Теофиль Готье
Мадемуазель де Мопен
Предисловие
Одна из самых забавных примет славной эпохи, в которую нам посчастливилось жить, — это, бесспорно, оправдание добродетели, предпринятое ныне всеми газетами, какого бы ни были они цвета, — красные, зеленые или трехцветные.
Разумеется, добродетель — почтенное свойство, и нам отнюдь не хочется — Боже сохрани! — ею пренебрегать. Это порядочная, достойная женщина. И мы полагаем, что глаза ее с изрядным задором поблескивают из-под очков, что чулки у нее не так уж и перекручены, что табак из золотой табакерки она берет со всем мыслимым изяществом, а ее собачка приседает и кланяется не хуже учителя танцев. Так мы полагаем. Мы даже согласимся, что для своего возраста она еще хоть куда и прекрасно сохранилась. Очень приятная бабушка, но все-таки бабушка… По-моему, естественно будет предпочесть ей — особенно если вам двадцать лет — этакую премилую безнравственность, дерзкую, кокетливую, разбитную, слегка растрепанную, в юбчонке скорее короткой, чем длинной, с вызывающей ножкой и вызывающим взглядом, с румянцем во всю щеку, с улыбкой на устах и сердцем на ладони. Самые чудовищно добродетельные журналисты не посмеют утверждать обратное, а если кто и посмеет, то на самом деле он скорее всего так не думает. Думать одно, а писать другое — это случается на каждом шагу, особенно с добродетельными людьми.
Помню, какие колкости до революции (я имею в виду Июльскую) сыпались на горемычного и целомудренного виконта Состена де Ларошфуко, удлинившего туники танцовщиц в Опере и своей патрицианской рукой наложившего стыдливые нашлепки на середку всех статуй. Ныне г-на виконта Состена де Ларошфуко уже превзошли, и намного.
С тех пор стыдливость весьма усовершенствовалась и дошла до таких тонкостей, о каких прежде и не помышляли.Не имея привычки рассматривать у статуй известное место, я вместе с другими считал, что на свете не может быть выдумки смешнее виноградных листочков, вырезанных г-ном попечителем изящных искусств.
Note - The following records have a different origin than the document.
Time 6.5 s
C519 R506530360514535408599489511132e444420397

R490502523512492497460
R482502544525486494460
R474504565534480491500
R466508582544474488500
Похоже, я заблуждался, и виноградный листок — одно из похвальнейших общественных установлений.
Мне поведали, но я не пожелал верить, так дико это мне показалось, что есть люди, которые, стоя перед фреской Микеланджело «Страшный суд», видят только эпизод с распутными священнослужителями и прикрывают себе лица, вопя о глумлении над безутешной скорбью!
Эти же люди изо всех романов о Родриго знают только куплет об уже. Едва на картине или в книге мелькнет нагота, они спешат прямиком туда, как свинья — к грязной луже, не обращая внимания на пышные цветы и прекрасные золотистые плоды, тянущиеся к ним со всех сторон.
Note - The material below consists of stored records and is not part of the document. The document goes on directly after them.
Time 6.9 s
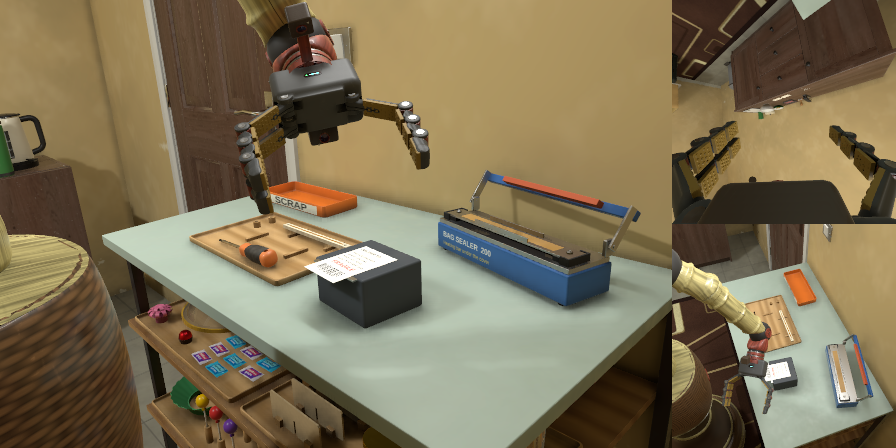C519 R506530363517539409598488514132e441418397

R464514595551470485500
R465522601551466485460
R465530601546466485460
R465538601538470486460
Я, признаться, не столь добродетелен. Когда бесстыдница Дорина выставит мне напоказ свой бюст, я, конечно, не стану доставать из кармана платок, чтобы прикрыть эту грудь, на которую не в силах смотреть. Я буду смотреть на грудь так же, как на лицо, и получу удовольствие, коль скоро она окажется белой и округлой. Но я не стану щупать платье на Эльвире, дабы определить, мягок ли шелк, и не стану с набожным видом заваливать ее на край стола по примеру бедняги Тартюфа.